The gentle reader will have, by this point, given way beneath the voluptuary of our story. How many of you began to skim after the first few lines? You begin to see . . .
The real standout elements of this chapter have nothing to do with the plot, but are instead all the feverishly imagined details of this far-future world, The Night Land. Standing at various vantages along The Last Redoubt, our narrator narrates the very weird landscape & it’s deeply strange features. Here, like being dropped of a cliff, Hodgson manifests a sprawling scenario of strangeness that leaves us readers’ heads spinning with vertigo. The Last Redoubt, being a pyramid, has it’s four points aligned with the cardinal directions of the compass; in between these, occupying the North West, South East &c, points on the horizons are The Watchers. We are offered limited descriptions of each, but the looming impression is that of titanic creatures, squatting, waiting, agelessly gazing on. The structures of time we are offered are tremendous. The Watcher Of The South, for example, “had grown out of the blackness of the South Unknown Lands a million years gone; and the steady growing nearness of it had been noted and set out at length by the men they called Monstruwacans; so that it was possible to search in our libraries, and learn of the very coming of this Beast in the olden-time.”
These Cyclopean Watchers are only a part of the landscape. Hodgson also offers a geography of weirdness: The Vale of Red Fire, the Three Silver-fire Holes, “The Country Whence Comes The Great Laughter”, & the like sprawl out in all directions. Each is in it’s own way laced with menace. Out across the benighted lands of the Night Land stalk Silent Ones, Ab-humans, Night-Hounds & “eyes in all that dark”.

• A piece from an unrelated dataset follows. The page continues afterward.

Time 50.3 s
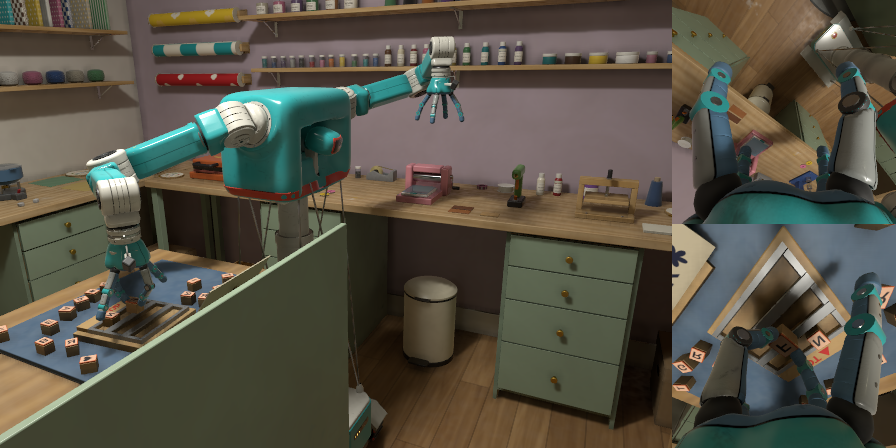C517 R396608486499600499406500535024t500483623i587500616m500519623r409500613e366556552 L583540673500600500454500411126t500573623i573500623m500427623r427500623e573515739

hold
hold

The power in how Hodgson lays all of this out is in his esoteric manner. Our imaginations lean in to wander around The Road By The Quiet City or The Place Where The Silent Ones Are Never due to the blatantly evocative names & the lurid, ominous phrases each place is couched in. When Hodgson casts volcanic luminance up from the Giant’s Kiln across The Headland From Which Strange Things Peer, there is little hope but to wonder at the nictating gaze of unknown Slayers. & on thusly until the richness of these threats clots our imaginations.
Our last hope against the Power of the Slayers, as we wind down the chapter, is given to us in an electric circle that surrounds the Pyramid rising to a half-mile, powered by what we are told is the Earth-Current. No sooner than the mysterious Earth-Current mentioned than we’re told all fear it’s immanent failing on a Day of Doom, when “all will be helpless to the Watchers and the Abundant Terror”.
The is little hope in The Night Land.
One of the oddest things is that absolutely no heed is given to the child that was born, dooming Mirdath to her death, at the end of the last chapter. None. Did the child die as well? Did it perhaps live? We are given nothing.